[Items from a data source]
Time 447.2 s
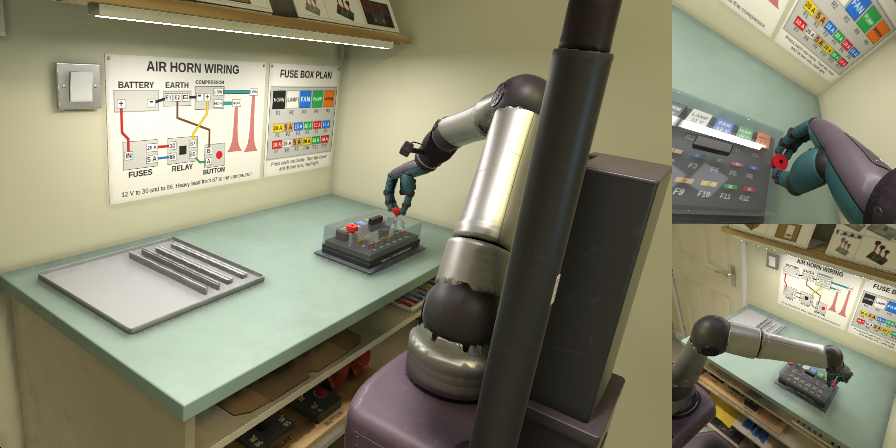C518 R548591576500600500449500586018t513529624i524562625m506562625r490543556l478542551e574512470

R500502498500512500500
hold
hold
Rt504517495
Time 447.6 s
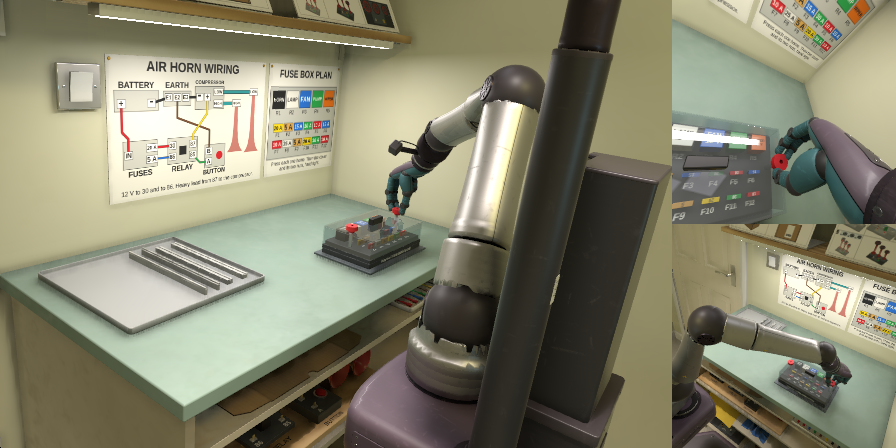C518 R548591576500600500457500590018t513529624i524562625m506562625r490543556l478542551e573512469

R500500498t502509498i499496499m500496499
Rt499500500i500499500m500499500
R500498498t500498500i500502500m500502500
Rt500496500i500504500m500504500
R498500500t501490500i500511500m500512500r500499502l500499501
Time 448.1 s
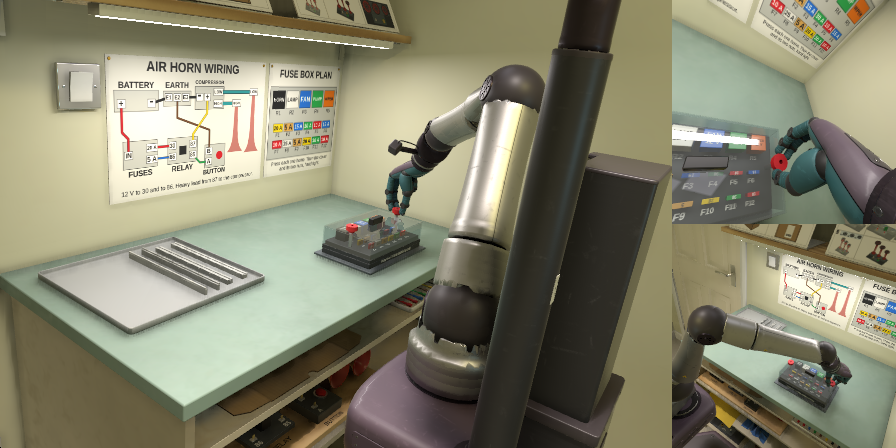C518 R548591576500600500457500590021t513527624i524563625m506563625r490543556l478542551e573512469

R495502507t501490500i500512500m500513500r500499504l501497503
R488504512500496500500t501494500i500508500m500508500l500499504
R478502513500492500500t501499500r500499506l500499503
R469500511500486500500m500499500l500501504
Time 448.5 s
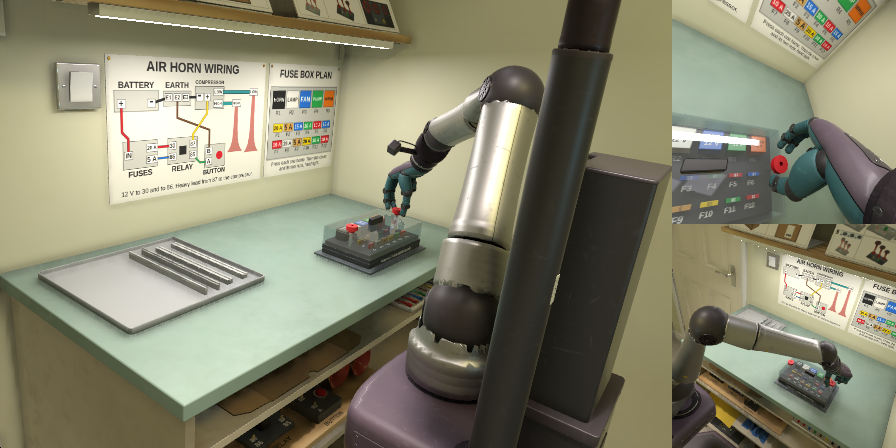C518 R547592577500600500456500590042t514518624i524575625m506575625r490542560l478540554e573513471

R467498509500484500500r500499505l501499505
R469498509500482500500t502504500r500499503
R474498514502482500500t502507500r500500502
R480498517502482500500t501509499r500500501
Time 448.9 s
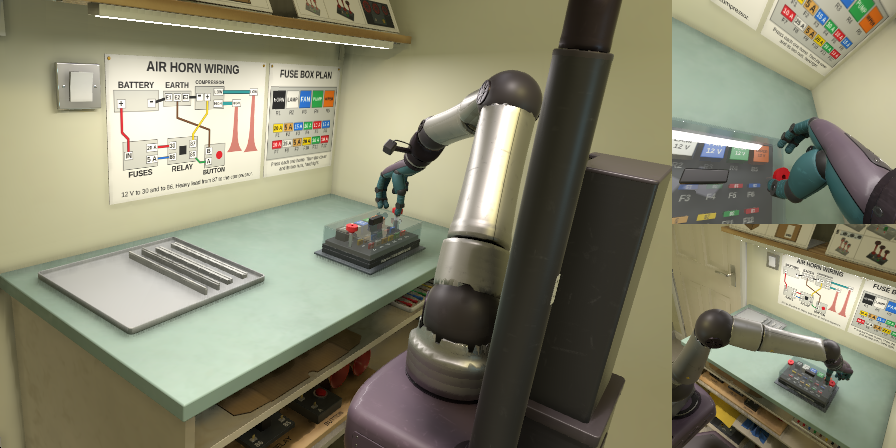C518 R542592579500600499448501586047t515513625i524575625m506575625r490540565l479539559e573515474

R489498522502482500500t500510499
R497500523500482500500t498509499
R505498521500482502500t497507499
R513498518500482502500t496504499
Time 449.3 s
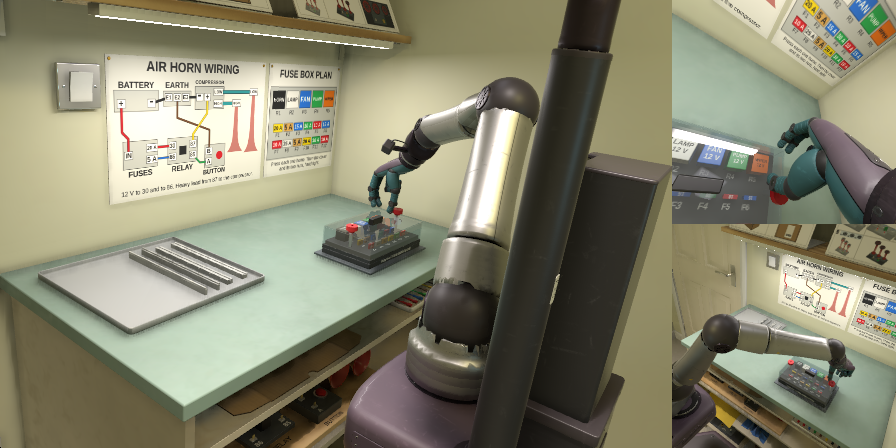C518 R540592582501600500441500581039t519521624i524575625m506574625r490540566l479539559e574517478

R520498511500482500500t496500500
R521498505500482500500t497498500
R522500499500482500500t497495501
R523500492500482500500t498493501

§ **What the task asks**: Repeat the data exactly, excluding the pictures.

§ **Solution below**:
Time 447.2 s
C518 R548591576500600500449500586018t513529624i524562625m506562625r490543556l478542551e574512470

R500502498500512500500
hold
hold
Rt504517495
Time 447.6 s
C518 R548591576500600500457500590018t513529624i524562625m506562625r490543556l478542551e573512469

R500500498t502509498i499496499m500496499
Rt499500500i500499500m500499500
R500498498t500498500i500502500m500502500
Rt500496500i500504500m500504500
R498500500t501490500i500511500m500512500r500499502l500499501
Time 448.1 s
C518 R548591576500600500457500590021t513527624i524563625m506563625r490543556l478542551e573512469

R495502507t501490500i500512500m500513500r500499504l501497503
R488504512500496500500t501494500i500508500m500508500l500499504
R478502513500492500500t501499500r500499506l500499503
R469500511500486500500m500499500l500501504
Time 448.5 s
C518 R547592577500600500456500590042t514518624i524575625m506575625r490542560l478540554e573513471

R467498509500484500500r500499505l501499505
R469498509500482500500t502504500r500499503
R474498514502482500500t502507500r500500502
R480498517502482500500t501509499r500500501
Time 448.9 s
C518 R542592579500600499448501586047t515513625i524575625m506575625r490540565l479539559e573515474

R489498522502482500500t500510499
R497500523500482500500t498509499
R505498521500482502500t497507499
R513498518500482502500t496504499
Time 449.3 s
C518 R540592582501600500441500581039t519521624i524575625m506574625r490540566l479539559e574517478

R520498511500482500500t496500500
R521498505500482500500t497498500
R522500499500482500500t497495501
R523500492500482500500t498493501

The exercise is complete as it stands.